Во время последнего визита он сказал мне:

— Я знаю, и не заглядывая в вашу карту, что вы — сексуальный девиант, потому что ваши глаза постоянно опускаются от моих глаз к той части моего тела, которая должна интересовать только мою жену.

(Мог бы назвать и попрямее.)

— Теперь скажите мне, — продолжал он, — был ли у вас когда-нибудь в вашей жизни нормальный опыт любви?

(Может, он сказал — сексуальный опыт.)

— Да, однажды, когда я был еще мальчиком, в тринадцать лет.

— Так, расскажите мне об этом, с кем это было и какова была ваша реакция?

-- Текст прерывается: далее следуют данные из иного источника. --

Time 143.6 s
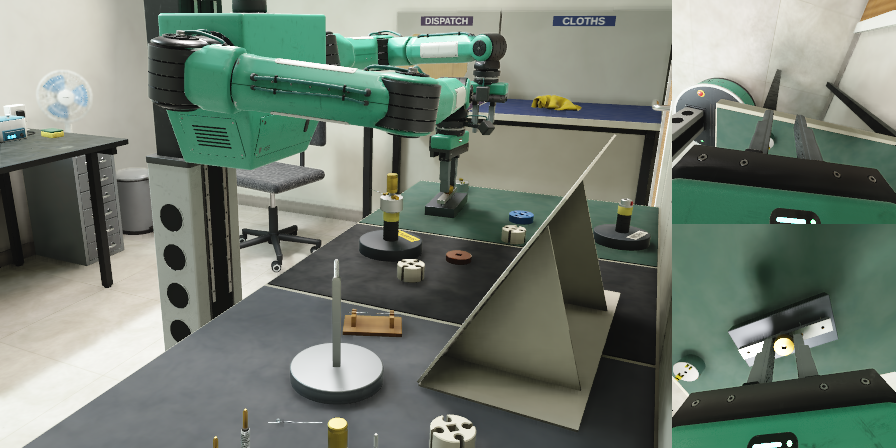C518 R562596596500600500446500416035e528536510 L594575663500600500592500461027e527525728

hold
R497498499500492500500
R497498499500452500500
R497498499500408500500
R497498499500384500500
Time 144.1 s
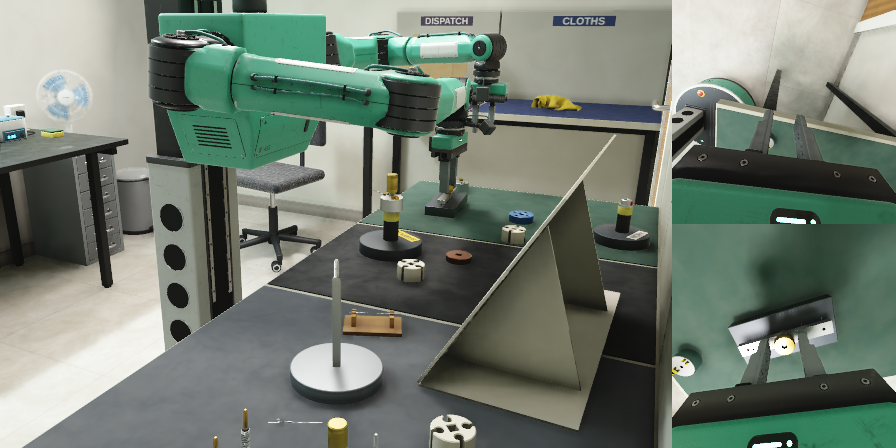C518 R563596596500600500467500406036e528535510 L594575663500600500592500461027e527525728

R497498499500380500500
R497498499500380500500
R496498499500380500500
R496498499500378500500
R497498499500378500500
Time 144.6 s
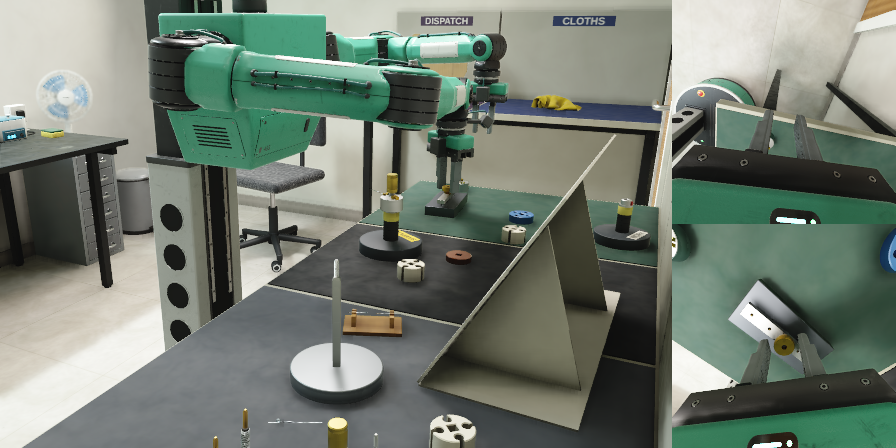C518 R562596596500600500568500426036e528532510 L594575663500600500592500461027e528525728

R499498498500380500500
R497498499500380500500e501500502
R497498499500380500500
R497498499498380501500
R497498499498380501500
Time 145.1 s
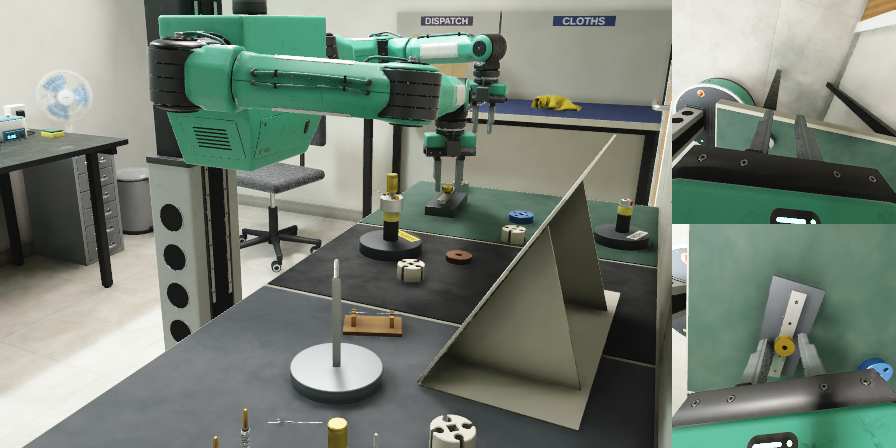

— Это случилось на чердаке дома одной девочки, моей подруги по играм. Мы часто проводили время там, на чердаке ее дома, рисовали картинки, придумывали истории по этим картинкам, а один раз там было очень жарко — это было летом, в Телме, штат Алабама — и я заметил, что она поднимает свою юбочку, которая была до колен, дюйм за дюймом, и раздвигает ноги, и в конце концов ее юбка обнажила ее очень-очень прозрачные нейлоновые трусики, светло-голубые, и сквозь них я увидел то, что выглядело, как разрезанный треугольник булочки, слегка выпячивающийся вперед.

— Это напоминало булочку Дома Паркера? — спросил молодой доктор, впервые проявивший интерес за все время наших разговоров.

— Что такое булочка Дома Паркера?

— Булочка, которую придумали в Чикагском отеле под названием Дом Паркера, — ответил он нетерпеливо, — и которую вскоре стали выпекать в булочных по всей стране. Она такая выпуклая, с разрезом посредине, ее подают слегка хрустящей и теплой. А теперь продолжайте. Вы увидели ее гениталии. Они были еще без волос в этом возрасте, сколько ей тогда было?

— Столько же, сколько и мне.

— Теперь или тогда?

(Его скорость и интерес росли очень быстро.)

— Тогда. Тринадцать, как и мне.

— И это обнажение дюйм за дюймом ее женского органа, было ли это, как вы чувствовали, задумано, чтобы вас взволновать и соблазнить, или просто невинный способ немножко остудить себя на жарком алабамском чердаке, что это было, невинность или соблазн, и реакция — ваша и ее?

— Ее реакция была первой.

— Как, что, продолжайте.

— Да, она продолжала.

— Обнажение?

— Да.

— Как?

— Стала спускать бледно-голубые нейлоновые трусики, дюйм за дюймом, пока они не оказались на ее щиколотках, и тогда она вынула из трусиков одну ногу, другую подняла и отбросила ею трусики в сторону, а сама развела шире — что? Булочку Дома Паркера? Шире?

— Ага, тогда это определенно акт соблазнения.

— Да, мне тоже так кажется.

— Были вы тогда способны к эрекции?

— Да.

— И у вас возникла эрекция в парилке этого чердака?